The maximum and minimum of a function , Let y=f(x) be a function whose domain is interval “D” i.e $ x \,\in\, D\,$ . In the interval D when does we say a point to be one of extrimum , i.e either maximum and minimum of a function.

There are two types of maximum and minimum of a function

*Local maximum and local minimum**Global***m***aximum and minimum*

**What is Local Maximum and Minimum of a function**

** Local Maximum** :::: As the name specify when a function have a value greater than its right and left neighbor value then the point at which it is greater is point of local maximum.

i.e if f( a ) > f ( a – h ) and f ( a ) > f ( a + h ) then point ( a , f ( a ) ) is point of local maximum.

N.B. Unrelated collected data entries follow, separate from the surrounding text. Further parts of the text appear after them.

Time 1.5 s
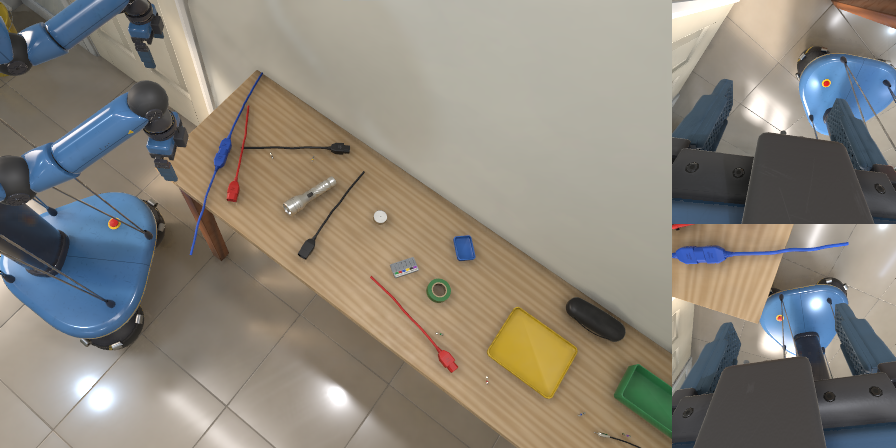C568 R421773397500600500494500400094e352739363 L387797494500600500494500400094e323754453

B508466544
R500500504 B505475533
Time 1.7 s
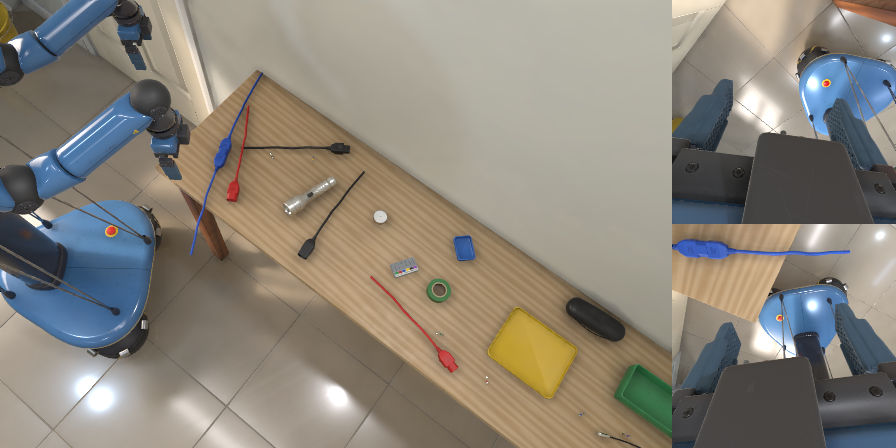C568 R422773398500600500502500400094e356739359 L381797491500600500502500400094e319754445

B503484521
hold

** Local Minimum** :::: As the name specify if the value of function for an x is less than its left and right neighbor value , Then the point have a local minimum at that point.

if f ( a ) < f ( a – h ) and f ( a ) < f ( a + h ) then point ( a , f ( a ) ) is point of local minimum.

*Global Maximum and Global Minimum*

The maximum value of function in its domain is called as Global maximum . If f ( a ) $\ge\,$ f ( x ) $\lor\,x\,\in \,D\,$ then f ( a ) is Global maximum of function.

The minimum value of function in its domain is called as Global minimum . If f ( a ) $\le\,$ f ( x ) $\lor\,x\, \in \, D\, $ then f ( a ) is Global minimum of the function.

Thus the Local or Global maximum and minimum of the function are the value of function for some x in the domain of the function.

**NOTE : Limiting value of function cannot be considered as either Local Or Global maximum and minimum of function.**

*Methods to find the Local Maximum and Minimum of a function*

**Local Maximum and Minimum of a function**

If function is a discontinuous function or a discrete valued function , then basic definition of Local maximum and minimum of a function from graph is the only method.

Whereas if a function is continuous and differentiable in its domain the we use the method of derivative .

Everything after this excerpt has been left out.